CM: – Intellect comes into play during practicing and writing. Soul takes over in performance.

JBN: – There’s a two-way relationship between audience and artist; are you okay with delivering people the emotion they long for?

CM: – Gotta give the folks what they want! They want to dance most of the time, so that’s what I give them. If folks dig what I am doing, I am going to keep doing it.

JBN: – How can we get young people interested in jazz when most of standard tunes are half a century old?

CM: – There’s something kind of ineffable about roots music. If you get it, you’re in. It touches you. Blues is a mosaic of different styles and flavours. When it comes to electric blues, there’s something dangerous about it. There’s attitude, raw emotion, mojo, and it makes you boogie.
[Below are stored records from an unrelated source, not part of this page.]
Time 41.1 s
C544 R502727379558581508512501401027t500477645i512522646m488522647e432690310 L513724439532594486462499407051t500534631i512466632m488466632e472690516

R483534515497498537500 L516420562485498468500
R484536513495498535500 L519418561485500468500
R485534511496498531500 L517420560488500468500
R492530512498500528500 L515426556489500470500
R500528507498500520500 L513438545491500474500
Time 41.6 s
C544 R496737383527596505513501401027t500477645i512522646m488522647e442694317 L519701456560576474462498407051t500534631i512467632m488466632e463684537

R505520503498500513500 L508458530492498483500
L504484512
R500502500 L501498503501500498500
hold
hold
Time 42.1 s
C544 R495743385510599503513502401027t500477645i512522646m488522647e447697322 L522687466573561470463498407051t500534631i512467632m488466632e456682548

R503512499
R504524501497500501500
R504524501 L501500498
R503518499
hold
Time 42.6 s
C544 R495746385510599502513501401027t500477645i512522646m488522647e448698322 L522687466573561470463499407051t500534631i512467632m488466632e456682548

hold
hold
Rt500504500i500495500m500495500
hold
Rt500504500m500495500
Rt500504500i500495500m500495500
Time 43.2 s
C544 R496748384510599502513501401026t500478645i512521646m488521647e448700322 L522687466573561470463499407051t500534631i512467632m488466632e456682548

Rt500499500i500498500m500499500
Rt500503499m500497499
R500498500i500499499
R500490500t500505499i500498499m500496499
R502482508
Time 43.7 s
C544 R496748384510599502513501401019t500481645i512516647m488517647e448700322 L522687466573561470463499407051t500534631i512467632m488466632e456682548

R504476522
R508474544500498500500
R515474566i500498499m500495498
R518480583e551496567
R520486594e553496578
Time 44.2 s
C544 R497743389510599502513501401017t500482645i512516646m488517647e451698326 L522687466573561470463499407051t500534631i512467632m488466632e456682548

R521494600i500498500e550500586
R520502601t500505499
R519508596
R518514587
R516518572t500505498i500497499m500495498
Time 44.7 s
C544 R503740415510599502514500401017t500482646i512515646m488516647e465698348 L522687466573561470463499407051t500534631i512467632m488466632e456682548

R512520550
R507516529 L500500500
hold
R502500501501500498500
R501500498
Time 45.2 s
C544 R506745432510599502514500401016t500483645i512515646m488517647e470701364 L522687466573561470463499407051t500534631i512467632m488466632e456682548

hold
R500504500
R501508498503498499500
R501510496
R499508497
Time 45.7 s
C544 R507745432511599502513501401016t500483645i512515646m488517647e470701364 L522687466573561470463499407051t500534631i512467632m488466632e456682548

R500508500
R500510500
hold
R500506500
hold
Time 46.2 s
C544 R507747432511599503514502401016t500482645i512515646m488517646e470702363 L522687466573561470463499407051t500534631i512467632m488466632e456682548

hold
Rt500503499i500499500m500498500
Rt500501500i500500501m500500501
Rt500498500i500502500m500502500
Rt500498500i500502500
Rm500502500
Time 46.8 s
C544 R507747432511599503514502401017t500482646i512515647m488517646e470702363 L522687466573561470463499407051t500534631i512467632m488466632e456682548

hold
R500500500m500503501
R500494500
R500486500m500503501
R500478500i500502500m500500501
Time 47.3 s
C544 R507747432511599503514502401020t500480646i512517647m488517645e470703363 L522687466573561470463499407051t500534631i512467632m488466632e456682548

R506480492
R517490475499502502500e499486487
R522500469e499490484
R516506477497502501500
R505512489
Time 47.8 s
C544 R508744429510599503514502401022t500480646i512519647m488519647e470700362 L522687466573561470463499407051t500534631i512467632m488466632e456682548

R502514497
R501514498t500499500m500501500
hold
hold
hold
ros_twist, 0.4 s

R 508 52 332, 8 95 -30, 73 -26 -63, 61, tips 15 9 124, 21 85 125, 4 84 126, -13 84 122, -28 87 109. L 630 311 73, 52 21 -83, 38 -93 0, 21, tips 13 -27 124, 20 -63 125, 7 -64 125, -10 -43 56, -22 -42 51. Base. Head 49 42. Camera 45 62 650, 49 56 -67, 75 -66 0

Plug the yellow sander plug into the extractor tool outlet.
My hope is that it comes through and touches the younger generations.

JBN: – If you could change one single thing in the musical world and that would become reality, what would that be?

CM: – More venues, better pay for musicians … the usual.

OUR US/EU Jazz and Blues Association 2023

JBN: – Whom do you find yourself listening to these days?

CM: – I’ve been all over the map lately. Blues-wise I’ve been surfing YouTube for old singles and B-sides. I just scoped some videos of Jimmy Guiboche. That guy can burn. Other than that I’ve been re-visiting a couple of my favourite Joel Plaskett albums, and Neko Case’s Middle Cyclone. What a deadly record that is!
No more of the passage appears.